FDA Approves Firstline Lung Cancer Combination

The U.S. Food and Drug Administration (FDA) approved atezolizumab in combination with carboplatin and etoposide for firstline treatment of adults with extensive-stage small cell lung cancer.

The decision was based on results from the multicenter, double-blinded, randomized, placebo-controlled, phase III IMpower133 study, which enrolled 403 patients who were randomized 1:1 to receive atezolizumab in combination with carboplatin and etoposide (n=201) or placebo in combination with carboplatin and etoposide (control arm; n=202).

Improved Survival With Atezolizumab

The findings demonstrated that atezolizumab plus chemotherapy improved median overall survival (OS) compared with chemotherapy alone (12.3 vs. 10.3 months; hazard ratio [HR] = 0.70, 95% CI, 0.54-0.91; P=0.0069).
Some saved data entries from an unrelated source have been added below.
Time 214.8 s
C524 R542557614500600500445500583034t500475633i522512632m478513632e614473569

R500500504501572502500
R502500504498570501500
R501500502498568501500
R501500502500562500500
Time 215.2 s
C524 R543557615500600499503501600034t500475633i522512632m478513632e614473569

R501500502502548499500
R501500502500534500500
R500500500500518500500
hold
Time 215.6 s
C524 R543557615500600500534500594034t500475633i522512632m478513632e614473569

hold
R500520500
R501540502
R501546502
Atezolizumab plus chemotherapy also significantly increased progression-free survival (5.2 vs. 4.3 months; HR=0.77; 95% CI, 0.62-0.96; P=0.017).
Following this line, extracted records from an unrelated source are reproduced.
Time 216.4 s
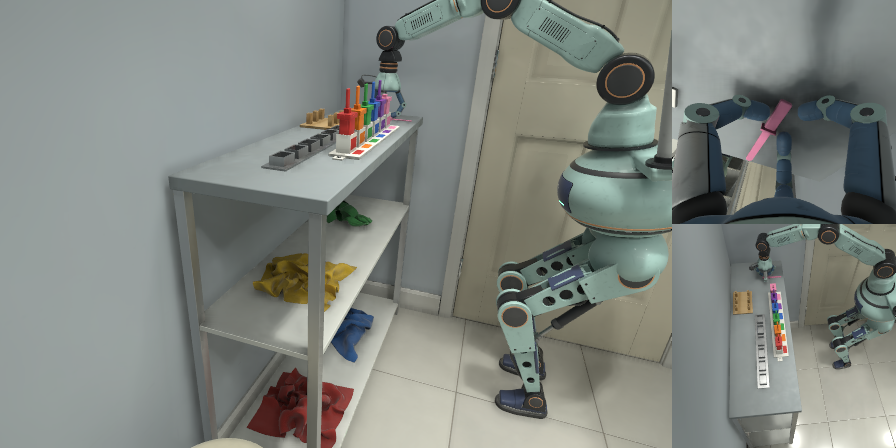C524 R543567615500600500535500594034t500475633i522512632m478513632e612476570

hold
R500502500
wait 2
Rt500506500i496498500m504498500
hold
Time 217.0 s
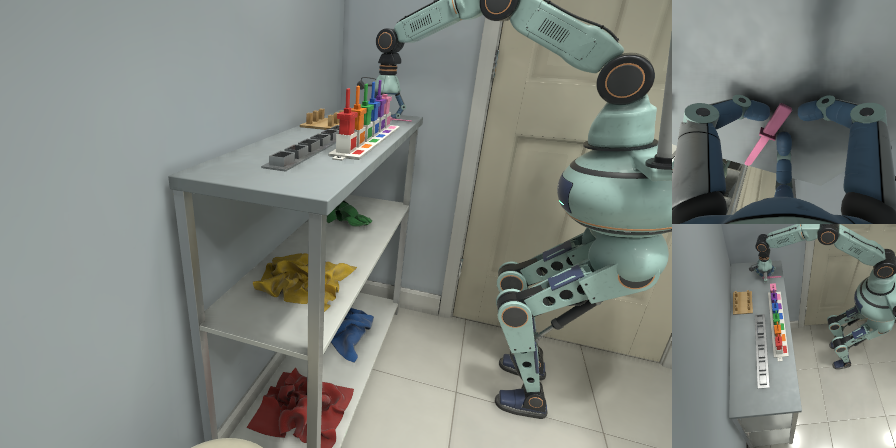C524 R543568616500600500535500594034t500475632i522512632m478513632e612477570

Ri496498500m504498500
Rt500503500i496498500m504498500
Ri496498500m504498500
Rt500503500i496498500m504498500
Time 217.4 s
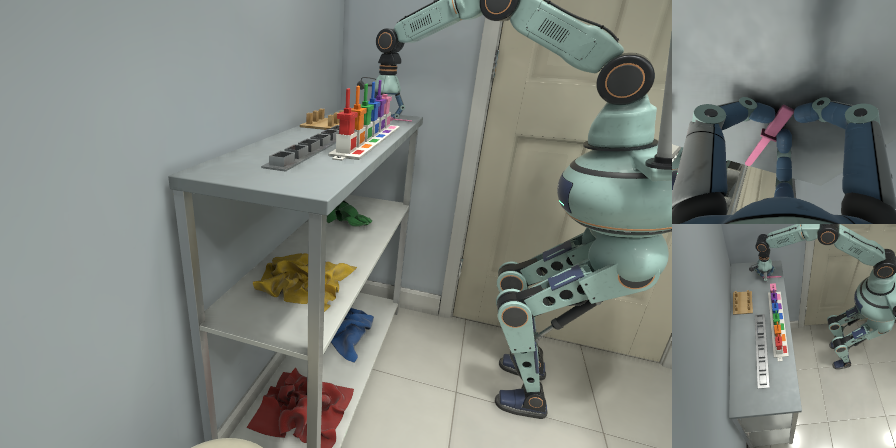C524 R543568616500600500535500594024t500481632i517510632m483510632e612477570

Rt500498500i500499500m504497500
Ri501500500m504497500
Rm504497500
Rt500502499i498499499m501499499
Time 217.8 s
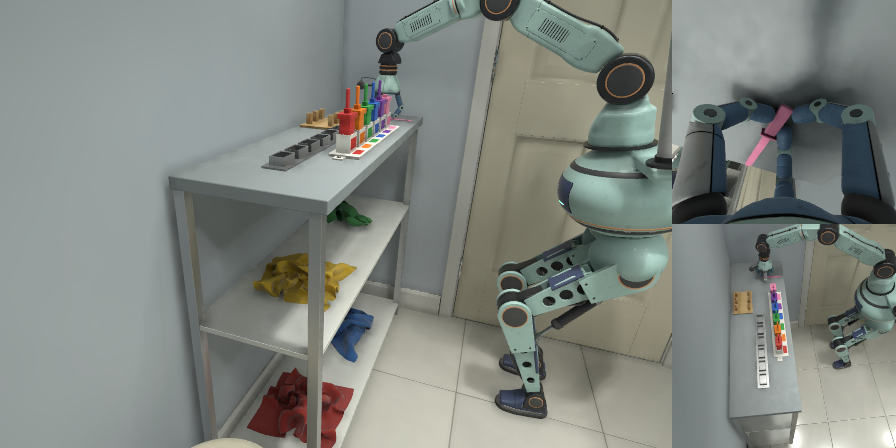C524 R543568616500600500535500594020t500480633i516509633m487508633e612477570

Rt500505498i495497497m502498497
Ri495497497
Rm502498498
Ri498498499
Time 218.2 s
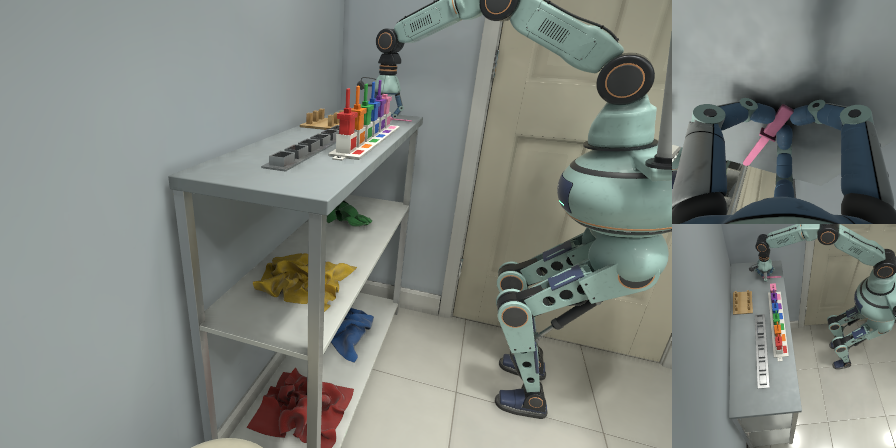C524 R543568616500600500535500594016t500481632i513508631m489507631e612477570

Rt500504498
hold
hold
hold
The one-year OS rate was 51.7% in the atezolizumab group and 38.2% in the placebo group, while the objective response rate was 60% and 64%, respectively. The median duration of response was longer in the atezolizumab group (4.2 months vs. 3.9 months).
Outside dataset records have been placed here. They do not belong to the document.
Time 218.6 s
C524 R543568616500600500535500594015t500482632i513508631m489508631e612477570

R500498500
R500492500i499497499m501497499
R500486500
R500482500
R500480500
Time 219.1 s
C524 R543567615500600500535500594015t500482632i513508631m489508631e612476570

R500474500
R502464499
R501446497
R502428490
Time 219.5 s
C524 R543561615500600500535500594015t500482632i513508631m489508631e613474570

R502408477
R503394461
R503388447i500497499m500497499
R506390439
Safety Profile of Atezolizumab

Adverse events (AEs) associated with the atezolizumab cohort were consistent with the known safety profile of the drug. Grade 3/4 AEs were reported in 56.6% of the atezolizumab group and 56.1% of the control group. Serious AEs occurred in 37% of patients in the atezolizumab cohort compared with 35% of the chemotherapy alone group. The most common AEs in the atezolizumab group were fatigue/asthenia (39%), nausea (38%), alopecia (37%), decreased appetite (27%), constipation (26%), and vomiting (20%).

Atezolizumab is also FDA-approved in combination with bevacizumab, paclitaxel, and carboplatin for the firstline treatment of adults with metastatic non-squamous non-small cell lung cancer (NSCLC) with no EGFR or ALK genomic tumor aberrations. It is also FDA-approved to treat adults with metastatic NSCLC who experience disease progression during or following platinum-containing chemotherapy.